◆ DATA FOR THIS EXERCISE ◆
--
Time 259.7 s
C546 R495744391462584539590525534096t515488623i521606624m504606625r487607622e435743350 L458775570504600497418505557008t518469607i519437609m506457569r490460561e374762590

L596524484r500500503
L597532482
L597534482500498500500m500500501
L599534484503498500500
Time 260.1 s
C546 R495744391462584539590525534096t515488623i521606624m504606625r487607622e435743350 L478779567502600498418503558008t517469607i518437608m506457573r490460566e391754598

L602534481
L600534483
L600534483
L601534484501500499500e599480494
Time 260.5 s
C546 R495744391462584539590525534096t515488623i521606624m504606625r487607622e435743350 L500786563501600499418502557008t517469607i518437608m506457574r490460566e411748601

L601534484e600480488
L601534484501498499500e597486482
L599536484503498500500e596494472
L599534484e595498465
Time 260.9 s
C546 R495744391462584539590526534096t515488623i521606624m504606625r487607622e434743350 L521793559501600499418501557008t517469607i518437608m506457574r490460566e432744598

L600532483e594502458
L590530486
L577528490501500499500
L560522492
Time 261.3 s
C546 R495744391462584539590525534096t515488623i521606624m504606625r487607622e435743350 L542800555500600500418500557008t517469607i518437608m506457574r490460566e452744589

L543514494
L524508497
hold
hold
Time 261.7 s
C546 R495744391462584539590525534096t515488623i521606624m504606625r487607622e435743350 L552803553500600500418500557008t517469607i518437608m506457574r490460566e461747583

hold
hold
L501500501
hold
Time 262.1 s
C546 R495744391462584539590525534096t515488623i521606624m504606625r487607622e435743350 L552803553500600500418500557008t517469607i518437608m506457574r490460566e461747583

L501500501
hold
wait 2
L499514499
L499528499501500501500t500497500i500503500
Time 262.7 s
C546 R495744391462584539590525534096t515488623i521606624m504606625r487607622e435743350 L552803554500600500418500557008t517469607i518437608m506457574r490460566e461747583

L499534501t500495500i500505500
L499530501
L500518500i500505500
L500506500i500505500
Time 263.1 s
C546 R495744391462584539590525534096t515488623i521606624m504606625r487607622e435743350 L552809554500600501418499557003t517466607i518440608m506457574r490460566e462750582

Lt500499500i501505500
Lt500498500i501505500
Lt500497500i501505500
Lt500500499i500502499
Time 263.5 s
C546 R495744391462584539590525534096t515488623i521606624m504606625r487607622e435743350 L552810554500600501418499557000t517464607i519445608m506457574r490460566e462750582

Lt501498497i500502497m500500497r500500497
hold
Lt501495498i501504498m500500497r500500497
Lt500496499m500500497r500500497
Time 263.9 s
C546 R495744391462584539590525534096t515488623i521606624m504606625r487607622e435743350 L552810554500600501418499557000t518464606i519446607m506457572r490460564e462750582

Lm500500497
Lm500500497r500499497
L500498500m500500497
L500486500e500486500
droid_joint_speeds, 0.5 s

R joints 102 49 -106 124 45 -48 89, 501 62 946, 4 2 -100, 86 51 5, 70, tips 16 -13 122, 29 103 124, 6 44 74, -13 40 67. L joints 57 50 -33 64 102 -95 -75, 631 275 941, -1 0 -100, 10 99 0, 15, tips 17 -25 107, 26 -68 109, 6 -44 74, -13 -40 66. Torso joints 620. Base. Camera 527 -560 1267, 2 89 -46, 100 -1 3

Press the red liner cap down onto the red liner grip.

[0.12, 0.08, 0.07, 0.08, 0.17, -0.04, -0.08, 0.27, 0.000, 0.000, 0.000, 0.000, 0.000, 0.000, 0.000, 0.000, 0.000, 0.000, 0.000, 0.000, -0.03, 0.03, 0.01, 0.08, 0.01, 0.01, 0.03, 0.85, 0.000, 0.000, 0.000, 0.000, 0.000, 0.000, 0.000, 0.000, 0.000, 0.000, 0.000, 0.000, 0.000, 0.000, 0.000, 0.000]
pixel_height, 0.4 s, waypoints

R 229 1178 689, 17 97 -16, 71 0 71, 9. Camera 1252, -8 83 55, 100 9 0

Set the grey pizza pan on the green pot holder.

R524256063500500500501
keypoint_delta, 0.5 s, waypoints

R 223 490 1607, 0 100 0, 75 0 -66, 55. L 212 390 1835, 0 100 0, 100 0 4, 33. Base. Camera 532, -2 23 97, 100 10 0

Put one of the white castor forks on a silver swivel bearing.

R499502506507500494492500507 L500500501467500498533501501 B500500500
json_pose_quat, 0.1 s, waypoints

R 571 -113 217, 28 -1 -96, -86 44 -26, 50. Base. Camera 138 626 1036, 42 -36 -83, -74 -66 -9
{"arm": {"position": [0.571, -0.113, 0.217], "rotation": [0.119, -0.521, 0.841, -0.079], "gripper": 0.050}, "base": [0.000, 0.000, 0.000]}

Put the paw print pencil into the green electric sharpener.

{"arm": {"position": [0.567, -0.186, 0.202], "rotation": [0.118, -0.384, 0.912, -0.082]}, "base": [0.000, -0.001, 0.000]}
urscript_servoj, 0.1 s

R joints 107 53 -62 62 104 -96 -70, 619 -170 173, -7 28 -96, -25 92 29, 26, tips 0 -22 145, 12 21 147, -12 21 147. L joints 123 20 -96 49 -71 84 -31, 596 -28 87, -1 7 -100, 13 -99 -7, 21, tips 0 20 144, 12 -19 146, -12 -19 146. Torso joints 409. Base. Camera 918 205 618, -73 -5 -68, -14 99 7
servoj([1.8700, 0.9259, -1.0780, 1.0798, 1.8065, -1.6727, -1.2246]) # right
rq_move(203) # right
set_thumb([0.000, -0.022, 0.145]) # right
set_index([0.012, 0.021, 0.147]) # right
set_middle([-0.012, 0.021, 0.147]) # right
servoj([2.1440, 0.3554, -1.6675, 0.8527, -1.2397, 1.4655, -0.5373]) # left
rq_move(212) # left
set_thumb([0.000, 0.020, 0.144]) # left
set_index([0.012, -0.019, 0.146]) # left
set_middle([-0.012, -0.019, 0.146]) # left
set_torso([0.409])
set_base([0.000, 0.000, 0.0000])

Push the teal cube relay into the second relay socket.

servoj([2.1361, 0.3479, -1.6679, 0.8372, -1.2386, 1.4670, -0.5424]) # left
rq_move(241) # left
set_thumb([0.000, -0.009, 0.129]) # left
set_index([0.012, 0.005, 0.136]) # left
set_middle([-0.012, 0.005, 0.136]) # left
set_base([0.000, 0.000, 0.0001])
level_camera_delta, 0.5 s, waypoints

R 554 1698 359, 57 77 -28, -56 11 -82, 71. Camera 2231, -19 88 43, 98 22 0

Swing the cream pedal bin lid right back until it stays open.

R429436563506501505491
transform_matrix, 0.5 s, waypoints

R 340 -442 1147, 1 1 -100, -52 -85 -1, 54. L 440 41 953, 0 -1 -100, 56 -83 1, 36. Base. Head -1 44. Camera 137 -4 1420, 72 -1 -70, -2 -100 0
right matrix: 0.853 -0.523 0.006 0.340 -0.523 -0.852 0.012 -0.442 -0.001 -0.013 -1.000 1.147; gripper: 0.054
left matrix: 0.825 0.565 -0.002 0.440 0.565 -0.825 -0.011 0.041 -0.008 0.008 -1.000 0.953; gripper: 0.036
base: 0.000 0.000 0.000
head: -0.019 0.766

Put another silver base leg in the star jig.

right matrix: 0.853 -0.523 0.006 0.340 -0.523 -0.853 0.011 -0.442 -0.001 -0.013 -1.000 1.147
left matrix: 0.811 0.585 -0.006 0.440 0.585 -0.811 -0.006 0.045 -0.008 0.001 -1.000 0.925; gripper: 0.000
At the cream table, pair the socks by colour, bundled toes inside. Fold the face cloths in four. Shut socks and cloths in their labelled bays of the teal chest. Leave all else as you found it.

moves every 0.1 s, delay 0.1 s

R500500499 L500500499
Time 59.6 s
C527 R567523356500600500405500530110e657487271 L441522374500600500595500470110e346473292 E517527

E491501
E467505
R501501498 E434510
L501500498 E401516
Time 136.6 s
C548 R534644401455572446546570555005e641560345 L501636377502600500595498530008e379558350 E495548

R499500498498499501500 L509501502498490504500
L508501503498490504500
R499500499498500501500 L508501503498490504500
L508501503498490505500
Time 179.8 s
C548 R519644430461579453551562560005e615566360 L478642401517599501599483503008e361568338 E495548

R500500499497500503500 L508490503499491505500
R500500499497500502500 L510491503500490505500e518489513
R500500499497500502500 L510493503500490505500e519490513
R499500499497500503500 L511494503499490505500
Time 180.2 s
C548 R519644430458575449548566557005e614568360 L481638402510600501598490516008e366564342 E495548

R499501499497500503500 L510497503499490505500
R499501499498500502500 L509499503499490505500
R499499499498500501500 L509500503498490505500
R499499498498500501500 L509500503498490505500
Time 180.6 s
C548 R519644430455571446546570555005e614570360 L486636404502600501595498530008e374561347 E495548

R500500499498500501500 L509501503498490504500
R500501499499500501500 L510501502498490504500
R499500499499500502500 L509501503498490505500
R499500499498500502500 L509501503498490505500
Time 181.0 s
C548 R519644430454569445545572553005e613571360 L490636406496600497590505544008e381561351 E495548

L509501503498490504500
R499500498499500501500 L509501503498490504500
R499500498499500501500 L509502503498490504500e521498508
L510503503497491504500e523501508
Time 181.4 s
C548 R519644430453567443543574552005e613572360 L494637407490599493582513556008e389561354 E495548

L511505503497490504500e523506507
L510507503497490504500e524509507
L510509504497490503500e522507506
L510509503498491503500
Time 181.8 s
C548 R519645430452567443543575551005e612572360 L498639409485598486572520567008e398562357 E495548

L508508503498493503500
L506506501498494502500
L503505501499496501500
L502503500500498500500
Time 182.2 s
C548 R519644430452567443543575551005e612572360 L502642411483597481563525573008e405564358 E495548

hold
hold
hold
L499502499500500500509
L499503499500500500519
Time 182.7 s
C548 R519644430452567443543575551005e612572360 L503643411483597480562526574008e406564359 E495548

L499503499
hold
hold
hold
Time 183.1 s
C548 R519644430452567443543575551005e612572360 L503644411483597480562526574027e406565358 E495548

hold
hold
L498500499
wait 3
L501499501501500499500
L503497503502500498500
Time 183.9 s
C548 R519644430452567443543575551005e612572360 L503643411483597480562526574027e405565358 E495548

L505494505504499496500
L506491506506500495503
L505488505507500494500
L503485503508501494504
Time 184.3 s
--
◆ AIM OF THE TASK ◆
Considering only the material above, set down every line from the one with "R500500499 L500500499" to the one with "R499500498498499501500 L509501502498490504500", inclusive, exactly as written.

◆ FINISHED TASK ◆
R500500499 L500500499
Time 59.6 s
C527 R567523356500600500405500530110e657487271 L441522374500600500595500470110e346473292 E517527

E491501
E467505
R501501498 E434510
L501500498 E401516
Time 136.6 s
C548 R534644401455572446546570555005e641560345 L501636377502600500595498530008e379558350 E495548

R499500498498499501500 L509501502498490504500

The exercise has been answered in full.